The Council of the European Union finally adopted a 14th package of sanctions on Russia on June 24, further targeting its high-value sectors, including energy and finance. High Representative for Foreign Affairs Josep Borrell called the decision the next “blow to Putin’s regime and those who perpetuate his illegal, unprovoked and unjustified war of aggression against Ukraine.” The package was agreed upon following a month-long debate arising from German objections to some of the suggested measures. Among other measures, the package prohibits reloading of Russian liquified natural gas in EU territory for shipment to countries outside the EU, and outlaws the use of the “System for Transfer of Financial Messages” (SPFS) — Russia’s analogue of the international SWIFT interbank network — to facilitate payments. It also bans EU political parties, non-governmental organizations or media service providers from accepting funding originating from the Russian state and its proxies.

Culture Front.

St. Martin’s Press will release a book of wartime testimonies collected by the late Ukrainian writer and human rights advocate Victoria Amelina in February 2025, the publishing house announced. The volume, “Looking at Women Looking at War - A War and Justice Diary” comprises accounts by Ukrainian women of their experiences since Russia’s invasion in February 2022. Among the heroines are prominent lawyer Evhenia Zakrevska, Nobel Peace Prize laureate Oleksandra Matvhiichuk, and librarian Yuliia Kakulia-Danyliuk, who helped find the war time diary of Volodymyr Vakulenko, a renowned Ukrainian poet who was tortured and murdered by occupying forces. Victoria Amelina, who compiled the volume, was tragically killed last summer, at age 37, in the Russian shelling of a restaurant in Donetsk oblast. As a member of the Ukrainian human rights organization Truth Hounds, she crisscrossed the country to document Russian-perpetrated war crimes. Her debut novel, “The November Syndrome,” was voted among the ten best publications of 2014 in Ukraine.

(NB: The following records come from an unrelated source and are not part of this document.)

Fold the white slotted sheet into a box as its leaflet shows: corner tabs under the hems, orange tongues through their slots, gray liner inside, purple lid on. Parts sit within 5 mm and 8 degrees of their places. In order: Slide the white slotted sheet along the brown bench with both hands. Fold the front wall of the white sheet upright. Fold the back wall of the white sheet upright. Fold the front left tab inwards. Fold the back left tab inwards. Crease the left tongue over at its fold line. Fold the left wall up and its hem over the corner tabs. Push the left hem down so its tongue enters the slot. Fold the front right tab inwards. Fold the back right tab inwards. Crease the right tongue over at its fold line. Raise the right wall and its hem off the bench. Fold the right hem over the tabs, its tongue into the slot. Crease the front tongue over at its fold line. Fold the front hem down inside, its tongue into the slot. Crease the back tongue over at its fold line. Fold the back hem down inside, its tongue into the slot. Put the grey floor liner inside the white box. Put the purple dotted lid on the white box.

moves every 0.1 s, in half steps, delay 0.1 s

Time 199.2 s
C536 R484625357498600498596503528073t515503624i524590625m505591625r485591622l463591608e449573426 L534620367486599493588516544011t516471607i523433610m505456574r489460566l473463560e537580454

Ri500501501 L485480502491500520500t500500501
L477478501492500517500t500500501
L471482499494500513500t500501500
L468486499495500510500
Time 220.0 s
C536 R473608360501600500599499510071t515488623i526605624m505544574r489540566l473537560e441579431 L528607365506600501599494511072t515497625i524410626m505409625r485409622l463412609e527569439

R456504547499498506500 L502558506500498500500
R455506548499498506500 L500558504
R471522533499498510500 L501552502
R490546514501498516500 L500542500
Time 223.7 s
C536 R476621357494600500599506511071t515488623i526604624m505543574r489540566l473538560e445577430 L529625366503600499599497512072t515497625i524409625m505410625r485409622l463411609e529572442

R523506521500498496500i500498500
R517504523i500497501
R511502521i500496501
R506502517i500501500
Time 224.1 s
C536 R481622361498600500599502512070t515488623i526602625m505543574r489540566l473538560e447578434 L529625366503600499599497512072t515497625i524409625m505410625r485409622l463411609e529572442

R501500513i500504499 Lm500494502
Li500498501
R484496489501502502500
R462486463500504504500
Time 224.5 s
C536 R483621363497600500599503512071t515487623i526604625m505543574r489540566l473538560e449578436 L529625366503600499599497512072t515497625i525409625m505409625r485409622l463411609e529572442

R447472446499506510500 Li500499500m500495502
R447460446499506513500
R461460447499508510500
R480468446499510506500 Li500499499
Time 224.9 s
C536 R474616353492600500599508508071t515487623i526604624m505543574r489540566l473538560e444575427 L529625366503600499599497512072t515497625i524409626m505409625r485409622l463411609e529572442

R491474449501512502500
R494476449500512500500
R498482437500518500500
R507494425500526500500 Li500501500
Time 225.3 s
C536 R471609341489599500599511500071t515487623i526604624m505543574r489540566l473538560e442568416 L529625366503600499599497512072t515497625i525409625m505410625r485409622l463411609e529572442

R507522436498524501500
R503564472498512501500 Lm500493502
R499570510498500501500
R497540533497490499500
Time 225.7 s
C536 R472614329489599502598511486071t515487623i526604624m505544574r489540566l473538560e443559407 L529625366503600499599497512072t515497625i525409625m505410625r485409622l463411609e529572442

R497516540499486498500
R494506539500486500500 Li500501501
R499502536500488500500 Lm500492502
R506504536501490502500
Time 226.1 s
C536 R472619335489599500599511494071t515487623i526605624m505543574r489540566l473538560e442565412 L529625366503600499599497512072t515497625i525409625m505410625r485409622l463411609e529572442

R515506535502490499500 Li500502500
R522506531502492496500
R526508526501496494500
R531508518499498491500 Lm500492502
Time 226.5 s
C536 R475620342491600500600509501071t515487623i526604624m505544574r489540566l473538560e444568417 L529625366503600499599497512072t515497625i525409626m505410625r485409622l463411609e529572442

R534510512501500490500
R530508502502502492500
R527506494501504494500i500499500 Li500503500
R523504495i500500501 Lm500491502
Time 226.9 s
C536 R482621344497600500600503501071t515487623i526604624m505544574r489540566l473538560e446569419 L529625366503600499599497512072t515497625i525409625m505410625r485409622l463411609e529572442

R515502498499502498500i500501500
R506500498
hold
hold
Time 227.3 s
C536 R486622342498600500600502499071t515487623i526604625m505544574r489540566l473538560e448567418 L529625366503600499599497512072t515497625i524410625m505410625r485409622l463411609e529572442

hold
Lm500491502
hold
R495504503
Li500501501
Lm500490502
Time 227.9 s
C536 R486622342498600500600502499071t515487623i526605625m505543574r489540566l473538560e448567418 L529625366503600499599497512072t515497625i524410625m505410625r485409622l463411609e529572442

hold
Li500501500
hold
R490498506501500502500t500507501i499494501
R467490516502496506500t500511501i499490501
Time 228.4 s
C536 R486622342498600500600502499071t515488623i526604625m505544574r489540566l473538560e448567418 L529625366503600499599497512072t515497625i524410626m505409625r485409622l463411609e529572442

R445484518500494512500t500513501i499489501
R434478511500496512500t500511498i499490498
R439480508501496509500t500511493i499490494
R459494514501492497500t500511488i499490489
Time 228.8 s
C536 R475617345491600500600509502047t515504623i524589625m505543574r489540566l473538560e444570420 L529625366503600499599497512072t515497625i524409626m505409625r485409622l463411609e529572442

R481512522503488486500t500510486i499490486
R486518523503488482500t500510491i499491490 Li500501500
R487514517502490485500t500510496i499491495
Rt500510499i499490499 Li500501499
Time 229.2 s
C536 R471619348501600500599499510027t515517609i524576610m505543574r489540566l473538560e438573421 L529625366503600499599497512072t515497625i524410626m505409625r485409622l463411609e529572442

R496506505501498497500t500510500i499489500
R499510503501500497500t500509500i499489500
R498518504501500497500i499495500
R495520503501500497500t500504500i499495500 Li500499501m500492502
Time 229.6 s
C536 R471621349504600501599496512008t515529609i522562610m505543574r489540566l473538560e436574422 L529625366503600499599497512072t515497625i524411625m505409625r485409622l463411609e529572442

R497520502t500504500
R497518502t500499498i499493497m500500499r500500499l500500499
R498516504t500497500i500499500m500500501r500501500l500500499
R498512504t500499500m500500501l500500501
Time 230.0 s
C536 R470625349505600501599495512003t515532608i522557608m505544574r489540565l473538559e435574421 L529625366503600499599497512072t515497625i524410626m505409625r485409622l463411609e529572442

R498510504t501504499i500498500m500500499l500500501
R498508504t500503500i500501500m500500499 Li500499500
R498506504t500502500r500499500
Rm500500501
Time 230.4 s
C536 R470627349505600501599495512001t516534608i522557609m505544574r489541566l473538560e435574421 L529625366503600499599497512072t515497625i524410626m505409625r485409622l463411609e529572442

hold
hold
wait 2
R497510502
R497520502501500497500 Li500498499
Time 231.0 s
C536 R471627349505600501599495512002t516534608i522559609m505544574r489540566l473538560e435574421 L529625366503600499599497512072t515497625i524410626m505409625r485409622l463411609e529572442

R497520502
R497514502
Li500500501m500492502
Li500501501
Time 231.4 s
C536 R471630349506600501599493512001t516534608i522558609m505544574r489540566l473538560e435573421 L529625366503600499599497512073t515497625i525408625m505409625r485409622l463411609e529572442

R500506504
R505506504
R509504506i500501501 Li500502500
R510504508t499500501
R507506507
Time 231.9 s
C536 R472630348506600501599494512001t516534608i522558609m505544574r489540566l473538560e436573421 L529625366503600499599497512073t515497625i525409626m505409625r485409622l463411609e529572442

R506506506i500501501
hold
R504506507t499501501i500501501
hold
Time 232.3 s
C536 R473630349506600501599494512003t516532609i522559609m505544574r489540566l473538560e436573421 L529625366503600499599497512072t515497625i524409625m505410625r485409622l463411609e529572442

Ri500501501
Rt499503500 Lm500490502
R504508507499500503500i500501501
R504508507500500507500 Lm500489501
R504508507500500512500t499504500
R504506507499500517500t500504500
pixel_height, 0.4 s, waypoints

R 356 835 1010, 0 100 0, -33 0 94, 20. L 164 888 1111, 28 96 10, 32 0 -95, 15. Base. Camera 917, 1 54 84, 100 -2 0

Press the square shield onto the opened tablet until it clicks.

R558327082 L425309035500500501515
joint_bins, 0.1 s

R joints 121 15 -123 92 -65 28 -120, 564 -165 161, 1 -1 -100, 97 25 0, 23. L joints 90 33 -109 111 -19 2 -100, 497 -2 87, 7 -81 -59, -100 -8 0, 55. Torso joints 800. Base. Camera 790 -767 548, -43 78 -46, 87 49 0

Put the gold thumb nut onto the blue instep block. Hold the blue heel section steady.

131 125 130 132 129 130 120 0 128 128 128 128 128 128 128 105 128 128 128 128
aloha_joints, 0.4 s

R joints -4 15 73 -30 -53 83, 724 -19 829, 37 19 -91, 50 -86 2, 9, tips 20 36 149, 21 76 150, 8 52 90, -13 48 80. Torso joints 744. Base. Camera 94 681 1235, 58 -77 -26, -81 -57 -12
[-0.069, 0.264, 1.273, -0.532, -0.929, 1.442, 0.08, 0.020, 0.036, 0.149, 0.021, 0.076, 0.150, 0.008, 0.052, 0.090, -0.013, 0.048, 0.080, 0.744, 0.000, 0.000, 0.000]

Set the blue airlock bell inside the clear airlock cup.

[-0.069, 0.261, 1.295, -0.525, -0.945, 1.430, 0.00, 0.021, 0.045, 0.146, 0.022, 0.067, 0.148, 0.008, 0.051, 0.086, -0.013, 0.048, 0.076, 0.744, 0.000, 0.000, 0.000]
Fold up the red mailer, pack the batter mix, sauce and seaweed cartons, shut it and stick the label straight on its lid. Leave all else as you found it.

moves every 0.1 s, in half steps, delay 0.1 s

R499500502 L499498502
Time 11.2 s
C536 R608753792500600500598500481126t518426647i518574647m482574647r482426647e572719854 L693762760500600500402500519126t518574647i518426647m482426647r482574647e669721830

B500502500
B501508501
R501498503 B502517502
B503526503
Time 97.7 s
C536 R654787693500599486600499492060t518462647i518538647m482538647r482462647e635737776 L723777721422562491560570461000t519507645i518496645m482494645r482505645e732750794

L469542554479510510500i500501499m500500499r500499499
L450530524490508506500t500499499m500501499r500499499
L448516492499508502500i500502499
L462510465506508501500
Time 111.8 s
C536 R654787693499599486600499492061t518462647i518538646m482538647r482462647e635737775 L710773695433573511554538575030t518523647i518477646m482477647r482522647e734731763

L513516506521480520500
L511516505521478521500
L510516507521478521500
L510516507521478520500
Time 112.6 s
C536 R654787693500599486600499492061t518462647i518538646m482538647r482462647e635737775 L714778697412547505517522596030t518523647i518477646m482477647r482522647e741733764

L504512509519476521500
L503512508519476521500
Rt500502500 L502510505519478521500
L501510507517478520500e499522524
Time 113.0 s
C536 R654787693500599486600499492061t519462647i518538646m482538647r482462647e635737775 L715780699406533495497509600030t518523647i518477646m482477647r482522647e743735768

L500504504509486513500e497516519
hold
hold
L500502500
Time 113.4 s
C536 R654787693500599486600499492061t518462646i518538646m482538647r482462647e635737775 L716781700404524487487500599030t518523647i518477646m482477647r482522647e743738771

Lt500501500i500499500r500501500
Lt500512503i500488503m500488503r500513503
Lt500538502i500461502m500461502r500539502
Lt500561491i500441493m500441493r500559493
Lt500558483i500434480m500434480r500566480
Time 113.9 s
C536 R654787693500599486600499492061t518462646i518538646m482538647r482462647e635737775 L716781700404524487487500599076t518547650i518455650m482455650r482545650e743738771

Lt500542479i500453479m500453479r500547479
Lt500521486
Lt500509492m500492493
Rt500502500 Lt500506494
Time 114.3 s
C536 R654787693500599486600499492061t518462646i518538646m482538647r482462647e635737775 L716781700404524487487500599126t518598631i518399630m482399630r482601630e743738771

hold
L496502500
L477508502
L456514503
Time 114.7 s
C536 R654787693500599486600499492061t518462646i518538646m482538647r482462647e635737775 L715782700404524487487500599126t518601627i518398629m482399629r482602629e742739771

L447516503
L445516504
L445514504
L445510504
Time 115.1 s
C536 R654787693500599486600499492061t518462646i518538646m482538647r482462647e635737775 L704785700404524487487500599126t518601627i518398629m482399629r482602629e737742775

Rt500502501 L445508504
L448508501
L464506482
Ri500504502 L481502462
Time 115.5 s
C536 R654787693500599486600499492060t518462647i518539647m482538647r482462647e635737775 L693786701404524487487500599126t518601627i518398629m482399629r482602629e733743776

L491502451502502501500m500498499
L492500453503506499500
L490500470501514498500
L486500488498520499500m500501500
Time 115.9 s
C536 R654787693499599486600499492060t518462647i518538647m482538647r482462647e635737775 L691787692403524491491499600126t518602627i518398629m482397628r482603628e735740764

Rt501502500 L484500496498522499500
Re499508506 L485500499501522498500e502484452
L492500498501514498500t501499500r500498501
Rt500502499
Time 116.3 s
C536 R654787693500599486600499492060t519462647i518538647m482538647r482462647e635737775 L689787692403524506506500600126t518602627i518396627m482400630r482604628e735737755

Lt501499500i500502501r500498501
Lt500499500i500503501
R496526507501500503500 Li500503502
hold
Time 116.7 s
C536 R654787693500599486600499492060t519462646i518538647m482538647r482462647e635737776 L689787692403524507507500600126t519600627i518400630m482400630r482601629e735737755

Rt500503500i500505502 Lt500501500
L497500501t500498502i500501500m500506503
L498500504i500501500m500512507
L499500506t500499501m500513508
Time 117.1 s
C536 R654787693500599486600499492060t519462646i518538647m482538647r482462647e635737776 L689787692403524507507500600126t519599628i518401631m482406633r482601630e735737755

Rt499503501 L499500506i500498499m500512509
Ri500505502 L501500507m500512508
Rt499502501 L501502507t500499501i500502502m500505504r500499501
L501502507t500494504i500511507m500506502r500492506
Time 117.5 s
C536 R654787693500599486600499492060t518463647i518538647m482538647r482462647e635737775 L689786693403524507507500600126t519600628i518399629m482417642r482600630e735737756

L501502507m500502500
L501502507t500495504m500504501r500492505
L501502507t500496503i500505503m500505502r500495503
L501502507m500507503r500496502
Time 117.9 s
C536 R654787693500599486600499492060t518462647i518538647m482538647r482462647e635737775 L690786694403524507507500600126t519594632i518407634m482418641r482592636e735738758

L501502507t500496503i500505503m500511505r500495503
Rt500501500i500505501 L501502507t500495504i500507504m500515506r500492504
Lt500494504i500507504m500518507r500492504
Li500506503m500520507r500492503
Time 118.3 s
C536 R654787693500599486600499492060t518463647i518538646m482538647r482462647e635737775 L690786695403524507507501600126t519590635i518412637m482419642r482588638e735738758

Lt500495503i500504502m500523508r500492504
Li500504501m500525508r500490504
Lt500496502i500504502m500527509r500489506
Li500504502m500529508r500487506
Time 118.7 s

Battleground Ukraine: From Independence to the War with Russia, a new book by Ukraine expert Adrian Karatnycky, was released this month. The book covers Ukraine during the period of the country's emergence after the collapse of the Soviet Union and through the current Russian full-scale invasion in 2022. It is the first English-language comprehensive account of Ukraine's recent history by a writer who is thoroughly familiar with Ukraine's identity, international context and the intricacies of Ukraine's cultural and historic contemporary developments.